La bataille des minerais critiques se joue désormais à l’échelle diplomatique.

À Washington, lors de la première réunion ministérielle consacrée aux chaînes d’approvisionnement stratégiques, la République démocratique du Congo a cherché à affirmer son rôle pivot sur le marché mondial des métaux indispensables à la transition énergétique.

Représentant Kinshasa, le ministre des Mines, Louis Watum Kabamba, a pris la parole devant plus d’une cinquantaine de délégations internationales, à l’invitation du Gouvernement des États-Unis.

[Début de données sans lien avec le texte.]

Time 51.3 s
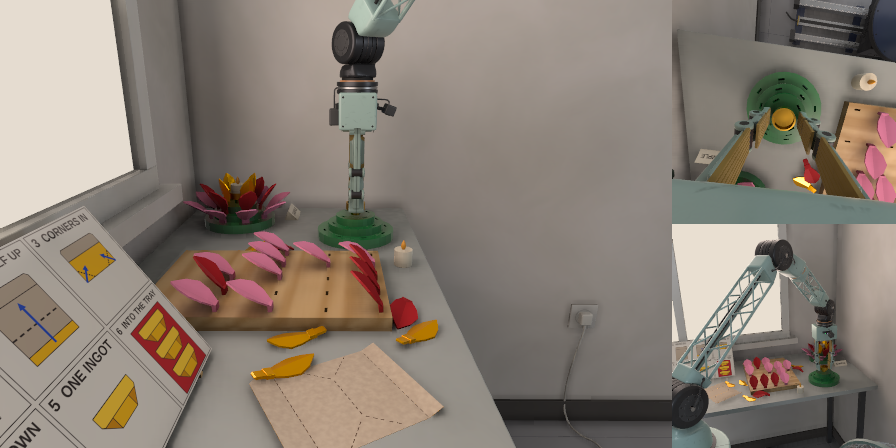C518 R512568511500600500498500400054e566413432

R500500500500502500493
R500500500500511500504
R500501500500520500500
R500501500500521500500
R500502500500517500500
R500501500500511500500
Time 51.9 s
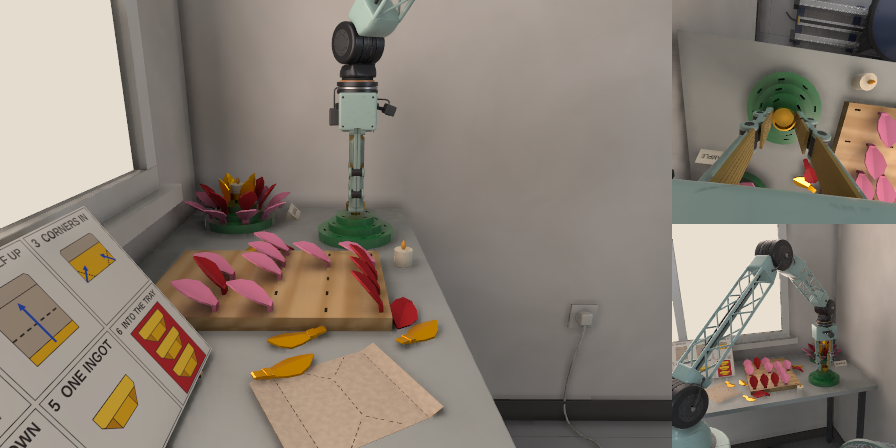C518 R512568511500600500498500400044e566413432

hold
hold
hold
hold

Au nom du président Félix-Antoine Tshisekedi Tshilombo et de la Première ministre Judith Suminwa Tuluka, il a salué une initiative destinée à « renforcer la coopération internationale autour des chaînes d’approvisionnement responsables en minéraux critiques ».

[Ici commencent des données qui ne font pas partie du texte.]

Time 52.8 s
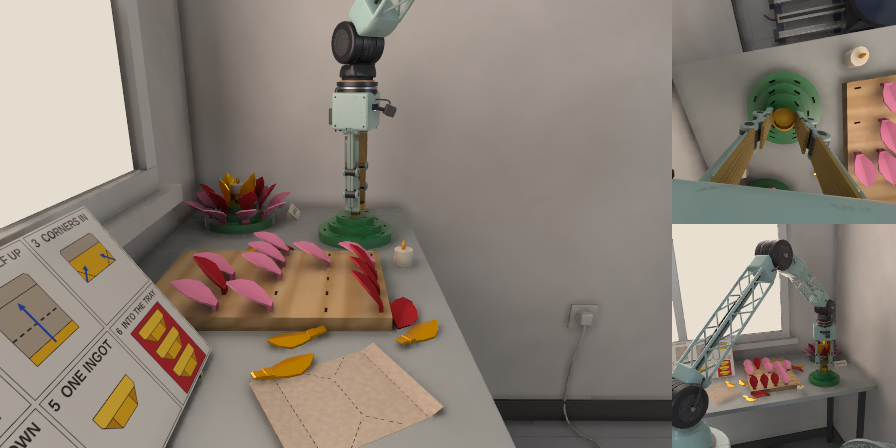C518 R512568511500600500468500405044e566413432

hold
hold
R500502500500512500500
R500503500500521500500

Un acteur clé de la transition énergétique

Le ministre a rappelé le poids déterminant du pays dans l’économie mondiale des batteries et des technologies bas carbone.

La RDC assure aujourd’hui près de 70 % de la production mondiale de cobalt et environ 10 % du cuivre, deux minerais essentiels à la fabrication de véhicules électriques, d’équipements électroniques et de réseaux énergétiques.

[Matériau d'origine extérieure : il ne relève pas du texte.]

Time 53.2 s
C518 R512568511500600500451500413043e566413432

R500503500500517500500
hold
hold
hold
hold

Les exportations minières congolaises ont dépassé 25 milliards de dollars en 2024, a-t-il souligné, témoignant du rôle structurant du secteur dans les finances publiques.

Surtout, Kinshasa met en avant son potentiel inexploité. Selon les estimations officielles, plus de 90 % des réserves géologiques resteraient encore à explorer, pour une valeur évaluée à 25 000 milliards de dollars.

Sortir du modèle extractif

Au-delà des chiffres, le message se veut stratégique : ne plus se contenter d’exporter des matières brutes.

« La République démocratique du Congo est ouverte aux affaires », a déclaré Louis Watum Kabamba, appelant à des partenariats fondés sur la transformation locale et le transfert de technologies.

Le gouvernement défend une chaîne de valeur intégrée — extraction, transformation, industrialisation — susceptible de créer davantage d’emplois et de capter une part plus importante de la richesse générée.

Parmi les projets mis en avant figure le programme MIFOR, dédié au développement des ressources en minerai de fer de la Grande Orientale, adossé à des infrastructures énergétiques et logistiques, ainsi que des campagnes nationales d’exploration pour élargir l’offre mondiale en minerais critiques.

Diplomatie économique et stabilité régionale

Les autorités congolaises présentent également ces investissements comme un levier de stabilisation, notamment dans l’Est du pays, où l’activité économique est perçue comme un facteur de paix. L’idée : transformer des zones marquées par les conflits en pôles industriels et commerciaux.

À Washington, la RDC cherche ainsi à conjuguer souveraineté économique et attractivité internationale. Reste à convertir ces ambitions en projets concrets, financements sécurisés et retombées locales durables, condition indispensable pour que la richesse du sous-sol se traduise enfin par un développement tangible pour la population.